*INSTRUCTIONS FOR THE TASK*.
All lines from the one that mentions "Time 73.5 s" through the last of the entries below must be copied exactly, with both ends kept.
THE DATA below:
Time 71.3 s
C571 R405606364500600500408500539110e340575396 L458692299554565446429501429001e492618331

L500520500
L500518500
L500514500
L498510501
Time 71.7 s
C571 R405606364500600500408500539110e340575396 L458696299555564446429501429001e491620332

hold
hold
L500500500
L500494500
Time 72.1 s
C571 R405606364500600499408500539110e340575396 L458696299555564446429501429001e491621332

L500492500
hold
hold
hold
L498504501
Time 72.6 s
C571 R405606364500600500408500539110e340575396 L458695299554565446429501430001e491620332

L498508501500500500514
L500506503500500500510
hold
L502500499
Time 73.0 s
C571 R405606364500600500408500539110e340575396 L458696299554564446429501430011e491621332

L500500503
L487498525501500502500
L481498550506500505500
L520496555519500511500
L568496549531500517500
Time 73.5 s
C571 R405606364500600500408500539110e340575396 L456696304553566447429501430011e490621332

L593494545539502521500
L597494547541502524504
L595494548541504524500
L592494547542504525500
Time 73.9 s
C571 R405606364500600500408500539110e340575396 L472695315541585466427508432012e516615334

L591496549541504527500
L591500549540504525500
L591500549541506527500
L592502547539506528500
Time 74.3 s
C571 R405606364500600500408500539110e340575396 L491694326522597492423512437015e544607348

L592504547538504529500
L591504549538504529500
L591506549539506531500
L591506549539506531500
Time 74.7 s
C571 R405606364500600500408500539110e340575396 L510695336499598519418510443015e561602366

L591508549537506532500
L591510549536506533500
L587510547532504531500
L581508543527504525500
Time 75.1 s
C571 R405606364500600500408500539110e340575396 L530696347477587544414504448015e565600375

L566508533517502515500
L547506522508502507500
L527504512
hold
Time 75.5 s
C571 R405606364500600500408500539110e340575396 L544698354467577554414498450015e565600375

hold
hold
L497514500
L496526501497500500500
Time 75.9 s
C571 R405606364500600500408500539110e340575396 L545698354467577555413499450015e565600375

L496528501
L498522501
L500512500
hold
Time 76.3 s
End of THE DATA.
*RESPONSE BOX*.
Time 73.5 s
C571 R405606364500600500408500539110e340575396 L456696304553566447429501430011e490621332

L593494545539502521500
L597494547541502524504
L595494548541504524500
L592494547542504525500
Time 73.9 s
C571 R405606364500600500408500539110e340575396 L472695315541585466427508432012e516615334

L591496549541504527500
L591500549540504525500
L591500549541506527500
L592502547539506528500
Time 74.3 s
C571 R405606364500600500408500539110e340575396 L491694326522597492423512437015e544607348

L592504547538504529500
L591504549538504529500
L591506549539506531500
L591506549539506531500
Time 74.7 s
C571 R405606364500600500408500539110e340575396 L510695336499598519418510443015e561602366

L591508549537506532500
L591510549536506533500
L587510547532504531500
L581508543527504525500
Time 75.1 s
C571 R405606364500600500408500539110e340575396 L530696347477587544414504448015e565600375

L566508533517502515500
L547506522508502507500
L527504512
hold
Time 75.5 s
C571 R405606364500600500408500539110e340575396 L544698354467577554414498450015e565600375

hold
hold
L497514500
L496526501497500500500
Time 75.9 s
C571 R405606364500600500408500539110e340575396 L545698354467577555413499450015e565600375

L496528501
L498522501
L500512500
hold
Time 76.3 s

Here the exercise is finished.